In spite of the British education he received at the several schools he attended, Mandela was educated in the knowledge of his people’s system of governance partly through his father’s involvement with the Thembu royal family. “My father has sometimes been referred to as the prime minister of Thembuland during the reigns of Dalindyebo, the father of Sabata, who ruled in the early 1900s and that of his son, Jongintaba, who succeeded him. As a respected and valued counselor to both kings, he accompanied them on their travels and was usually to be found by their sides during important meetings with government officials. He was an acknowledged custodian of Xhosa history and it was partially for that reason that he was a valued adviser.”

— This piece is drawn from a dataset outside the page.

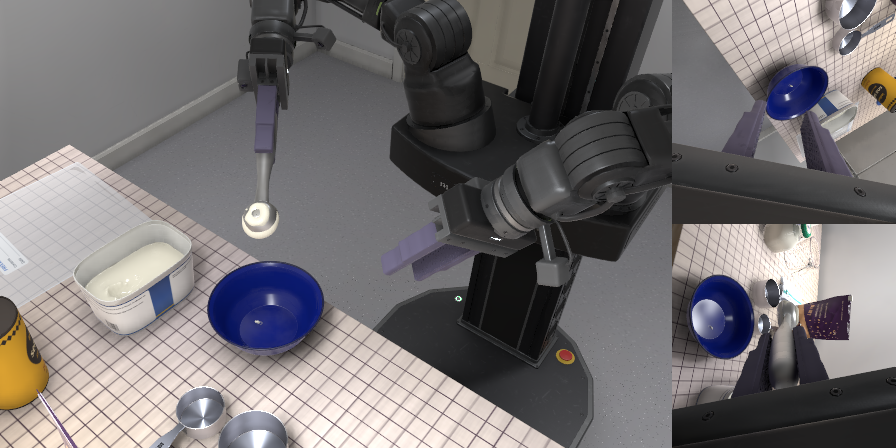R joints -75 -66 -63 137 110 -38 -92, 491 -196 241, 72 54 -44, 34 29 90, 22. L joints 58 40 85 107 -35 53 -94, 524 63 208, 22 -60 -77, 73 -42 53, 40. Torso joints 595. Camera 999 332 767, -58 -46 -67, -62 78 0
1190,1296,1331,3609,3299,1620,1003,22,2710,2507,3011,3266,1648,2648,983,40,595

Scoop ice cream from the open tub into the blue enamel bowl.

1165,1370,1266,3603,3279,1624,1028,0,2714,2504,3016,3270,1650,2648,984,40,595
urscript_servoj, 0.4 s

Refusing to be contented living as a second class citizen in the country of his birth cost Mandela dearly. In his struggle to ensure the human and civil rights for Africans in South Africa, Mandela was sentenced to life imprisonment on June 11 1964 where he remained until February 11th, 1990. He was not allowed to attend his mother’s funeral in 1968 or the funeral of his eldest son Thembekile who died in a car accident in 1969. Spending almost three decades in prison, Mandela may well have been forgotten by the world except that the amazing woman he had married shortly before being sentenced to life imprisonment would not allow that to happen. Mandela has acknowledged the role that Nomzamo “Winnie” Madikizela-Mandela played in the anti-apartheid struggle. “My former wife is a remarkable person whom I respect even today. She suffered a great deal and kept the name Mandela alive when I was in jail. She also looked after my children and played a very prominent role in the struggle.” In “Part of My Soul Went With Him” published in 1985, Madikizela-Mandela documented that struggle including the years of police brutality, false imprisonment and harassment by the white supremacist culture of the minority settler community of whites in South Africa.

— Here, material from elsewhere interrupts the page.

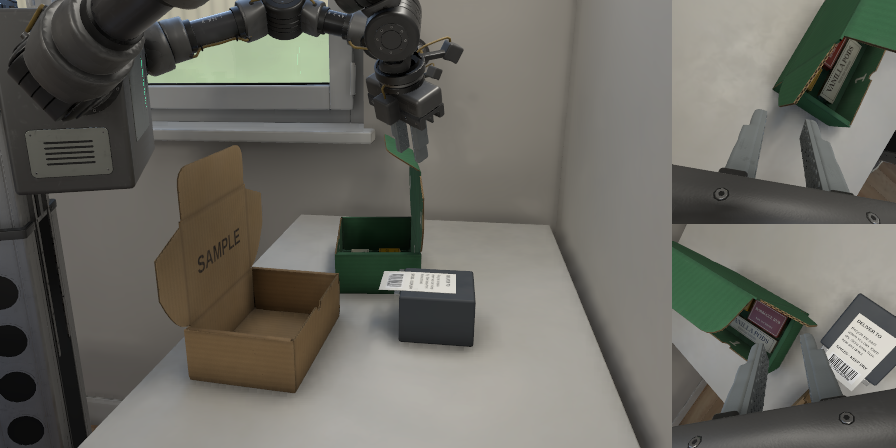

Since Mandela’s release from prison and his election as South Africa’s first legitimate President, the world has celebrated his capacity for forgiveness and reconciliation. He has received accolades, honorary degrees and statues have been erected in his honour. A birthday celebration to recognize his 90th birthday was held at Hyde Park in London, England on Friday, June 27th. I wonder how many of those at the birthday party had once labelled Mandela a terrorist when he was fighting for the freedom of his people.